Too bad for Emacs users. No, I don't see how that usually makes more sense,
whether it is common or not. Especially in the case of a non-interactive
function that has not particularly been advertised (e.g. in the Emacs-Lisp
manual), to me it makes more sense to change the function name when the
signature changes that much. (Simply adding parameters is of course not a
problem, if &optional or &rest is used to maintain backward compatibility.)

    Some functions are known to be "exported"

I don't know what you mean here. Do you mean documented in the manual?

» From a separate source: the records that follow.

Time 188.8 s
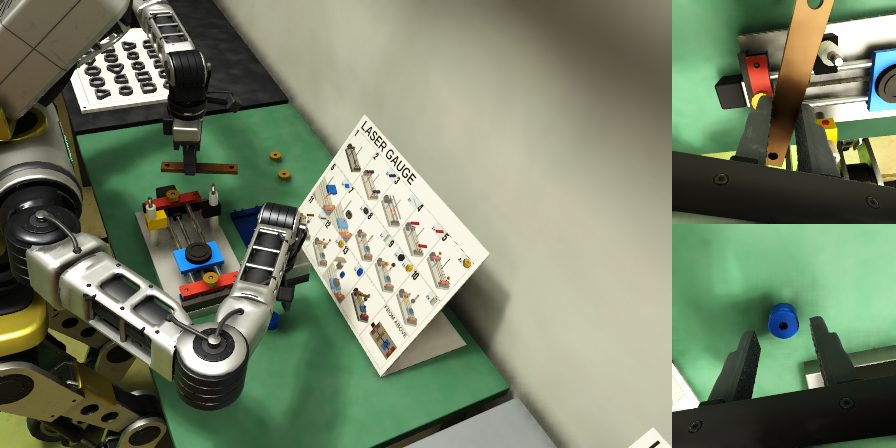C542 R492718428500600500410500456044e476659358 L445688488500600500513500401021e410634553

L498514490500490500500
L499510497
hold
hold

    in which case we have to be
    careful, which is already a pain in the _|_ at times, but if we start to
    have to be careful like that with each and every function, it's
    going to be *really* annoying.

Annoyance to developers is important, but it is not as important as clean
software and clear software maintenance. Some developers have always felt
that the effort required to be user-friendly was simply a pain in the _|_
and a waste of their time and creativity. Most, fortunately, out-grow that,
or they learn better from being also users or maintainers of code written by
others.

Take me back a few decades, when writing clear code and commenting it was
considered, well wimpy. I knew a Lisp programmer who never, ever used any
whitespace that was not syntactically significant - tons of code in one long
line (no exaggeration). His personal shortcuts weren't limited to saving
whitespace (which could have been gotten around by pretty-printing). He was
brilliant and Lisp was about his only mode of thought, but his code was
considered strictly personal - no one wanted to try to modify, reuse, or
understand it.

To him it was "pretty common" to save time and space in his own way and it
would have been "*really* annoying" to write code that something other than
a Lisp machine or byte-compiler could read. He was, yes, very fast and very
good. He and his code just didn't play well with others.

    Next time around you'll come and complain that Emacs-22.1
    defined foo-titi
    and when its interface was changed in Emacs-22.4 the name was changed to
    foo-toto, and when the interface was changed yet again in
    Emacs-23.1 the name
    was changed to foo-titi ('cause the coder didn't know that name
    had already
    been in use a few years back), so now you again have no way to
    tell whether
    foo-titi uses the Emacs-22.1 or the Emacs-23.1 convention.

That would still be one problem less. That is, the same problem might
conceivably resurface, as you point out, but only in a much more limited and
less likely situation.

As far as I can see, you've simply pointed out an additional (unlikely)
problem to be tackled, not an argument for the status quo.

My general point is that Emacs users, more than users of other applications
(non-free and perhaps even other free applications), also read and reuse
Emacs source code. Keeping an eye out for how users might be affected by
source-code changes would be a *good thing*. I know the stock answer is that
Emacs developers don't care about backward compatibility, but some Emacs
users do: users who develop external libraries.

Do those users matter to Emacs development? Should you care about them? Put
it another way: How many useful Emacs features were imported from code
written originally by users as external libraries?